According to a recent study issued by the Research and Development Center for Military Health Policy Research, 20% of the current veterans of the wars in Iraq and Afghanistan have PTSD or a similar psychological illness.
One of the greatest challenges to treating war veterans who are suffering with mental illnesses and PTSD remains the method of approaching the needs of Iraq and Afghanistan war veterans versus the needs of veterans from previous conflicts, such as Vietnam, said Childress.
“We’re now facing a different type of conflict,” Childress said. “Our veterans leave to serve for two or three terms, and now we’re seeing that there are lots of men and women of the National Guard who are serving, which we’ve never really seen before.”
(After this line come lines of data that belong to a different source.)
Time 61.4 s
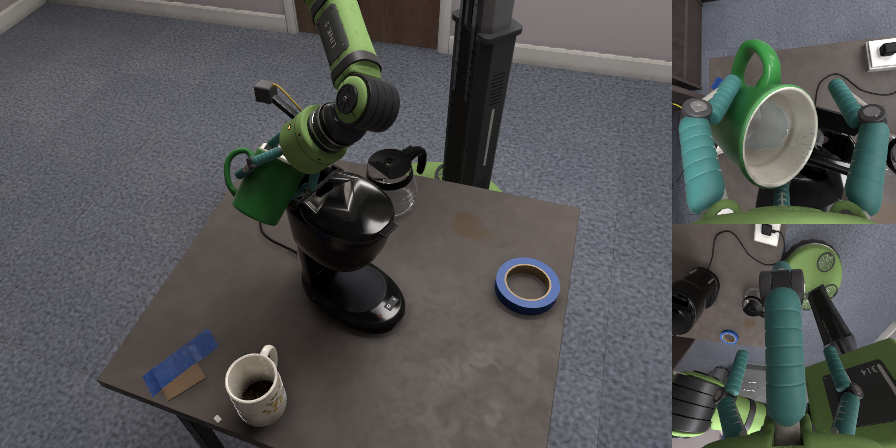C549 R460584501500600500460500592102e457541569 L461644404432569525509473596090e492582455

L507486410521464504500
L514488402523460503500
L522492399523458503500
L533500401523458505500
Recent approaches to the recovery process for veterans of the wars in both Iraq and Afghanistan have ranged from standard medical treatment options to “virtual treatment,” in which veterans view simulations of their war experiences in efforts to make their memories more bearable, said Romberg.
“We see so much violence on television that I feel that we don't really relate to what’s happening in our reality anymore,” Childress said. “You can watch movies about what’s going on in Iraq and Afghanistan, you can read books, you can see the news but, the truth is, you can then turn around and finish your dinner in your secure home and still disconnect yourself from what’s going on. For those men and women who were there, dealing with what they’ve had to face in combat, can put incredible pressures on themselves, especially those who were already struggling with psychological issues before they went to serve.”